Riau Book- Demonstrasi mahasiswa terus digelar di hampir seluruh kota besar di Indonesia, Senin, 18 Mei 1998. Tujuannya satu: Soeharto turun dari kursi presiden. Di Jakarta, ratusan mahasiswa menyambangi Gedung DPR/MPR di Senayan. Mereka diterima Ketua DPR/MPR Harmoko yang lalu ikut meminta Soeharto mundur. Setelah pertemuan, puluhan mahasiswa di antaranya memutuskan menginap.
Sekitar 6 kilometer dari sana, sekitar pukul 21.00 WIB, Soeharto bertemu Nurcholish Madjid. Di rumah Jalan Cendana, Menteng, itu, Soeharto meminta Nurcholish untuk menceritakan situasi di luar.
Seperti dikutip dalam "Api Islam Nurcholish Madjid" karya Ahmad Gaus AF, cendekiawan itu pun tak menyia-nyiakan kesempatan: ia mengisahkan secara rinci aksi-aksi reformasi yang diwarnai kerusuhan di Jakarta ketika Soeharto sedang di Mesir pada 11-15 Mei. Menteri Sekretaris Negara Saadillah Mursyid ikut hadir dalam pertemuan.
Hari ini, kata pria yang akrab dipanggil Cak Nur itu, elemen-elemen gerakan reformasi menduduki gedung DPR/MPR. "Karena itu saya datang ke sini tidak dengan pertimbangan bulan atau hari, pertimbangan per jam juga tidak, malah per menit juga tidak. Saya datang ke sini dengan pertimbangan detik per detik."

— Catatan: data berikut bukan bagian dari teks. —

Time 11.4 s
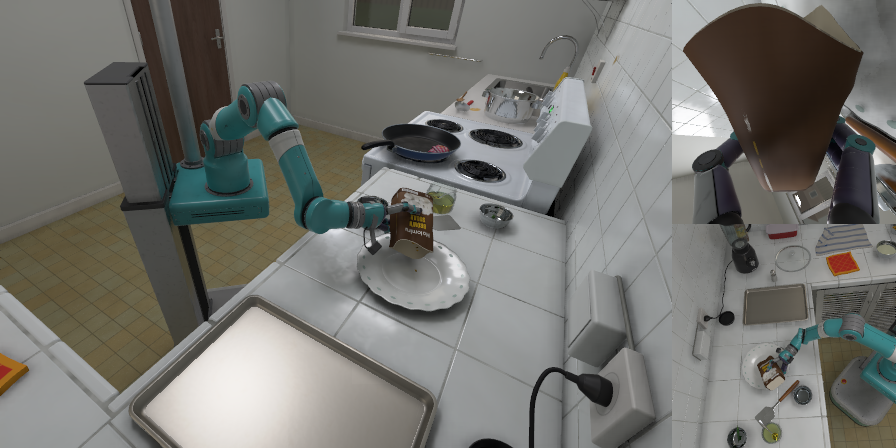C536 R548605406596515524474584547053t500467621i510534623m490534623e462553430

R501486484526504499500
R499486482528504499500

Soeharto mendengarkan dengan saksama. Lalu ia bertanya, "Reformasi itu apa, sih, Cak Nur?"
Nurcholish segera menjawab, "Reformasi itu artinya Pak Harto turun."
Mendengar itu, Soeharto tertawa sambil mengangkat tangan. Ia menyatakan, "Saya dari dulu memang ingin turun. Tetapi soalnya adalah, oleh Harmoko dan teman-temannya di MPR, saya ini diapusi, dibohongi, bahwa rakyat masih membutuhkan saya, malah didorong-dorong, dipaksa-paksa untuk naik lagi."
Soeharto kemudian mengatakan akan segera mengumumkan pengunduran diri.
"Kapan?" tanya Nurcholish.
"Besok," jawab Soeharto.
"Lho, kok cepat sekali?"
"Lho, katanya tadi hitungannya detik."
Nurcholish tertawa karena tidak menduga jawaban seperti itu.
Namun sebelum mengumumkan pengunduran diri, Soeharto ingin bertemu tokoh-tokoh masyarakat. Saadillah lalu mendaftar beberapa nama. Semua tokoh Islam. Kemudian ia memberikannya kepada Soeharto. "Karena Mas Saadillah ini seorang ulama, yang ada dalam benaknya hanya ulama, yang kemudian diprotes oleh orang non-Muslim, kok hanya orang Islam yang diundang," tutur Nurcholish.
Ada sembilan nama yang disodorkan Saadillah kepada Soeharto untuk diundang: Abdurrahman Wahid, Ahmad Bagja, Ali Yafie, Anwar Harjono, Emha Ainun Nadjib, Ilyas Ruchiyat, Ma'ruf Amin, Malik Fadjar, Sutrisno Muchdam, dan Nurcholish sendiri. Pertemuan dijadwalkan pada Selasa 19 Mei 1998 pukul 09.00 WIB di Istana Merdeka, Jakarta.